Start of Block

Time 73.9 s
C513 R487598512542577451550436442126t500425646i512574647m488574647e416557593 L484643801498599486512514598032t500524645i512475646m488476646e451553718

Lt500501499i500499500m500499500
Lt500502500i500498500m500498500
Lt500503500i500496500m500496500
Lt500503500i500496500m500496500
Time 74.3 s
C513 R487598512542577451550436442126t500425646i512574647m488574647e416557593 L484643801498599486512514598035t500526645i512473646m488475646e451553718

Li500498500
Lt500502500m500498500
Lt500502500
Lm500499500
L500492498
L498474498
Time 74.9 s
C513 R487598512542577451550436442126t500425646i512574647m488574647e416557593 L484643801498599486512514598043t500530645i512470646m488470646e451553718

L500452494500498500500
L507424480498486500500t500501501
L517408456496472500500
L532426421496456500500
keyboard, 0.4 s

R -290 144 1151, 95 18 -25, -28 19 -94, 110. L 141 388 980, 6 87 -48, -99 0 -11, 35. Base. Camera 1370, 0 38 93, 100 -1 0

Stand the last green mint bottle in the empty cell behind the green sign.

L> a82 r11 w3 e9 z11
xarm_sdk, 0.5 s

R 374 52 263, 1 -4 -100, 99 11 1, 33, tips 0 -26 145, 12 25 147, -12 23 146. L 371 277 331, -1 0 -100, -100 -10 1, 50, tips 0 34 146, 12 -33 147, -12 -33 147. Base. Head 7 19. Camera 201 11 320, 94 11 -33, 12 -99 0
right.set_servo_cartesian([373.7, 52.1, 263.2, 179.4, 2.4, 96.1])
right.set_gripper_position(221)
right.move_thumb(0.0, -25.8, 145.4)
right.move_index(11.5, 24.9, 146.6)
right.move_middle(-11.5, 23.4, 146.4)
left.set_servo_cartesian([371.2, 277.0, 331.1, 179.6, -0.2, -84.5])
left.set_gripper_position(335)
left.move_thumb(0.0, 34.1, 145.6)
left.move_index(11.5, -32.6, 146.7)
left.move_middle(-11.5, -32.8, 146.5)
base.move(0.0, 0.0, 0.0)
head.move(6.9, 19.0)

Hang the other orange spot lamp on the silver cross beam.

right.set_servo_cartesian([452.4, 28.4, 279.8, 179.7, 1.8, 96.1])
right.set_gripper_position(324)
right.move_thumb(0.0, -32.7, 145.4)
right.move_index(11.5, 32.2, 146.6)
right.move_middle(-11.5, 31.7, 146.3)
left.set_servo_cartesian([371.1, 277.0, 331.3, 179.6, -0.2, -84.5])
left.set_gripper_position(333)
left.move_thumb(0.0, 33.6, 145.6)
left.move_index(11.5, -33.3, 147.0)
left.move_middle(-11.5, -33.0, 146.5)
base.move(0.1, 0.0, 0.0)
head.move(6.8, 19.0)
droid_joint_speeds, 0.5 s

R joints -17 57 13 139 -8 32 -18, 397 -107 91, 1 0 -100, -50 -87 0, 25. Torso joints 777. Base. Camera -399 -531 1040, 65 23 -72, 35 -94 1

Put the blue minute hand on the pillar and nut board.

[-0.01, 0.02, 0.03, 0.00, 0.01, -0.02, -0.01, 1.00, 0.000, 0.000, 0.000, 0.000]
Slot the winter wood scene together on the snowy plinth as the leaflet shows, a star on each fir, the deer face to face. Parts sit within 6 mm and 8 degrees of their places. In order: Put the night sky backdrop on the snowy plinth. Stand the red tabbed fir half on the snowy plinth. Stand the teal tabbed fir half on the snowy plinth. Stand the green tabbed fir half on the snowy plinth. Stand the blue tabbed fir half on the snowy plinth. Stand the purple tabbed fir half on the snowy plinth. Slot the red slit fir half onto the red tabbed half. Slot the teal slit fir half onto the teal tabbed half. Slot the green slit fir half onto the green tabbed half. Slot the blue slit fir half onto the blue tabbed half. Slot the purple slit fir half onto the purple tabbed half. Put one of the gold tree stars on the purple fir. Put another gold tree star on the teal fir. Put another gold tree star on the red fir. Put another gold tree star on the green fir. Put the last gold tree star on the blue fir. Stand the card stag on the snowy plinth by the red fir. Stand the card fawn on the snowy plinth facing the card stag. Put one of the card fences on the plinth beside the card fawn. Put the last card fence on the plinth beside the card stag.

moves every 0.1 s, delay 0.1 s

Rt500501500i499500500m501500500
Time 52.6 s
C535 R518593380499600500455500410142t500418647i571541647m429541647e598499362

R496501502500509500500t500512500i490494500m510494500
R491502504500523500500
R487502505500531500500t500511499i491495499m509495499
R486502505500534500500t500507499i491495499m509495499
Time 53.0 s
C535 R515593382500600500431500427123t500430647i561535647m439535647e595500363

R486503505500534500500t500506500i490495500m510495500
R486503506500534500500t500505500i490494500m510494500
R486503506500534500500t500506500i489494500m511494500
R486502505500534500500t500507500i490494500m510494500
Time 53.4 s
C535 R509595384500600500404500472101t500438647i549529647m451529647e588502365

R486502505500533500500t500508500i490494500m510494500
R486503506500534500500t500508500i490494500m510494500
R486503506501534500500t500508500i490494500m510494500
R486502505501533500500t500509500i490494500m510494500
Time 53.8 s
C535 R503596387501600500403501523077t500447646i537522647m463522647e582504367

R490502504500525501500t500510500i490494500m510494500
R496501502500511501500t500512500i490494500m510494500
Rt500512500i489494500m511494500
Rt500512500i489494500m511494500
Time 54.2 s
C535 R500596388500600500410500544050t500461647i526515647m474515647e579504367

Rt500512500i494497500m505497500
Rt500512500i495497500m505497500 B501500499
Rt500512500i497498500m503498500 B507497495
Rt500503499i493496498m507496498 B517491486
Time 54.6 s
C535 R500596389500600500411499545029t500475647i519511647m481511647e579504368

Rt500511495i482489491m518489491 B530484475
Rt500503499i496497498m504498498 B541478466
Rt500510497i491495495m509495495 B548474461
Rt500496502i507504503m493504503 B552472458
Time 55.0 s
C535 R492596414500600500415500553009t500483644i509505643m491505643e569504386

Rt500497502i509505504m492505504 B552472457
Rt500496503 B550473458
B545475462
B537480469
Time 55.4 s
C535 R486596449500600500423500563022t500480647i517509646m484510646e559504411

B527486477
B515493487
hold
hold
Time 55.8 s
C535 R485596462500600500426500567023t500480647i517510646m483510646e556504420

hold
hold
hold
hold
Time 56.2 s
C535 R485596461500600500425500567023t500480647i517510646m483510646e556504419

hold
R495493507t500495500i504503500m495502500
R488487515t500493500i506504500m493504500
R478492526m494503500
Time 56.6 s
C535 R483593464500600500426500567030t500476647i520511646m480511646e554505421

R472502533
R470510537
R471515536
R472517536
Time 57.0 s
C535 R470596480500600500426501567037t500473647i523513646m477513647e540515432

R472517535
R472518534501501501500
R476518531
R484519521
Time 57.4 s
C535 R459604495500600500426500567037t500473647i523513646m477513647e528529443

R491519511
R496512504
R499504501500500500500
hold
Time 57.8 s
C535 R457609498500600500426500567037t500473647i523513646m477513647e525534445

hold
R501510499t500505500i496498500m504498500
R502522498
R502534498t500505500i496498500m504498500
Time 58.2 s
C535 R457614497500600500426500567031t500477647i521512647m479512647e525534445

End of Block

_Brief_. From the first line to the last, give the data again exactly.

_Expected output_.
Time 73.9 s
C513 R487598512542577451550436442126t500425646i512574647m488574647e416557593 L484643801498599486512514598032t500524645i512475646m488476646e451553718

Lt500501499i500499500m500499500
Lt500502500i500498500m500498500
Lt500503500i500496500m500496500
Lt500503500i500496500m500496500
Time 74.3 s
C513 R487598512542577451550436442126t500425646i512574647m488574647e416557593 L484643801498599486512514598035t500526645i512473646m488475646e451553718

Li500498500
Lt500502500m500498500
Lt500502500
Lm500499500
L500492498
L498474498
Time 74.9 s
C513 R487598512542577451550436442126t500425646i512574647m488574647e416557593 L484643801498599486512514598043t500530645i512470646m488470646e451553718

L500452494500498500500
L507424480498486500500t500501501
L517408456496472500500
L532426421496456500500
keyboard, 0.4 s

R -290 144 1151, 95 18 -25, -28 19 -94, 110. L 141 388 980, 6 87 -48, -99 0 -11, 35. Base. Camera 1370, 0 38 93, 100 -1 0

Stand the last green mint bottle in the empty cell behind the green sign.

L> a82 r11 w3 e9 z11
xarm_sdk, 0.5 s

R 374 52 263, 1 -4 -100, 99 11 1, 33, tips 0 -26 145, 12 25 147, -12 23 146. L 371 277 331, -1 0 -100, -100 -10 1, 50, tips 0 34 146, 12 -33 147, -12 -33 147. Base. Head 7 19. Camera 201 11 320, 94 11 -33, 12 -99 0
right.set_servo_cartesian([373.7, 52.1, 263.2, 179.4, 2.4, 96.1])
right.set_gripper_position(221)
right.move_thumb(0.0, -25.8, 145.4)
right.move_index(11.5, 24.9, 146.6)
right.move_middle(-11.5, 23.4, 146.4)
left.set_servo_cartesian([371.2, 277.0, 331.1, 179.6, -0.2, -84.5])
left.set_gripper_position(335)
left.move_thumb(0.0, 34.1, 145.6)
left.move_index(11.5, -32.6, 146.7)
left.move_middle(-11.5, -32.8, 146.5)
base.move(0.0, 0.0, 0.0)
head.move(6.9, 19.0)

Hang the other orange spot lamp on the silver cross beam.

right.set_servo_cartesian([452.4, 28.4, 279.8, 179.7, 1.8, 96.1])
right.set_gripper_position(324)
right.move_thumb(0.0, -32.7, 145.4)
right.move_index(11.5, 32.2, 146.6)
right.move_middle(-11.5, 31.7, 146.3)
left.set_servo_cartesian([371.1, 277.0, 331.3, 179.6, -0.2, -84.5])
left.set_gripper_position(333)
left.move_thumb(0.0, 33.6, 145.6)
left.move_index(11.5, -33.3, 147.0)
left.move_middle(-11.5, -33.0, 146.5)
base.move(0.1, 0.0, 0.0)
head.move(6.8, 19.0)
droid_joint_speeds, 0.5 s

R joints -17 57 13 139 -8 32 -18, 397 -107 91, 1 0 -100, -50 -87 0, 25. Torso joints 777. Base. Camera -399 -531 1040, 65 23 -72, 35 -94 1

Put the blue minute hand on the pillar and nut board.

[-0.01, 0.02, 0.03, 0.00, 0.01, -0.02, -0.01, 1.00, 0.000, 0.000, 0.000, 0.000]
Slot the winter wood scene together on the snowy plinth as the leaflet shows, a star on each fir, the deer face to face. Parts sit within 6 mm and 8 degrees of their places. In order: Put the night sky backdrop on the snowy plinth. Stand the red tabbed fir half on the snowy plinth. Stand the teal tabbed fir half on the snowy plinth. Stand the green tabbed fir half on the snowy plinth. Stand the blue tabbed fir half on the snowy plinth. Stand the purple tabbed fir half on the snowy plinth. Slot the red slit fir half onto the red tabbed half. Slot the teal slit fir half onto the teal tabbed half. Slot the green slit fir half onto the green tabbed half. Slot the blue slit fir half onto the blue tabbed half. Slot the purple slit fir half onto the purple tabbed half. Put one of the gold tree stars on the purple fir. Put another gold tree star on the teal fir. Put another gold tree star on the red fir. Put another gold tree star on the green fir. Put the last gold tree star on the blue fir. Stand the card stag on the snowy plinth by the red fir. Stand the card fawn on the snowy plinth facing the card stag. Put one of the card fences on the plinth beside the card fawn. Put the last card fence on the plinth beside the card stag.

moves every 0.1 s, delay 0.1 s

Rt500501500i499500500m501500500
Time 52.6 s
C535 R518593380499600500455500410142t500418647i571541647m429541647e598499362

R496501502500509500500t500512500i490494500m510494500
R491502504500523500500
R487502505500531500500t500511499i491495499m509495499
R486502505500534500500t500507499i491495499m509495499
Time 53.0 s
C535 R515593382500600500431500427123t500430647i561535647m439535647e595500363

R486503505500534500500t500506500i490495500m510495500
R486503506500534500500t500505500i490494500m510494500
R486503506500534500500t500506500i489494500m511494500
R486502505500534500500t500507500i490494500m510494500
Time 53.4 s
C535 R509595384500600500404500472101t500438647i549529647m451529647e588502365

R486502505500533500500t500508500i490494500m510494500
R486503506500534500500t500508500i490494500m510494500
R486503506501534500500t500508500i490494500m510494500
R486502505501533500500t500509500i490494500m510494500
Time 53.8 s
C535 R503596387501600500403501523077t500447646i537522647m463522647e582504367

R490502504500525501500t500510500i490494500m510494500
R496501502500511501500t500512500i490494500m510494500
Rt500512500i489494500m511494500
Rt500512500i489494500m511494500
Time 54.2 s
C535 R500596388500600500410500544050t500461647i526515647m474515647e579504367

Rt500512500i494497500m505497500
Rt500512500i495497500m505497500 B501500499
Rt500512500i497498500m503498500 B507497495
Rt500503499i493496498m507496498 B517491486
Time 54.6 s
C535 R500596389500600500411499545029t500475647i519511647m481511647e579504368

Rt500511495i482489491m518489491 B530484475
Rt500503499i496497498m504498498 B541478466
Rt500510497i491495495m509495495 B548474461
Rt500496502i507504503m493504503 B552472458
Time 55.0 s
C535 R492596414500600500415500553009t500483644i509505643m491505643e569504386

Rt500497502i509505504m492505504 B552472457
Rt500496503 B550473458
B545475462
B537480469
Time 55.4 s
C535 R486596449500600500423500563022t500480647i517509646m484510646e559504411

B527486477
B515493487
hold
hold
Time 55.8 s
C535 R485596462500600500426500567023t500480647i517510646m483510646e556504420

hold
hold
hold
hold
Time 56.2 s
C535 R485596461500600500425500567023t500480647i517510646m483510646e556504419

hold
R495493507t500495500i504503500m495502500
R488487515t500493500i506504500m493504500
R478492526m494503500
Time 56.6 s
C535 R483593464500600500426500567030t500476647i520511646m480511646e554505421

R472502533
R470510537
R471515536
R472517536
Time 57.0 s
C535 R470596480500600500426501567037t500473647i523513646m477513647e540515432

R472517535
R472518534501501501500
R476518531
R484519521
Time 57.4 s
C535 R459604495500600500426500567037t500473647i523513646m477513647e528529443

R491519511
R496512504
R499504501500500500500
hold
Time 57.8 s
C535 R457609498500600500426500567037t500473647i523513646m477513647e525534445

hold
R501510499t500505500i496498500m504498500
R502522498
R502534498t500505500i496498500m504498500
Time 58.2 s
C535 R457614497500600500426500567031t500477647i521512647m479512647e525534445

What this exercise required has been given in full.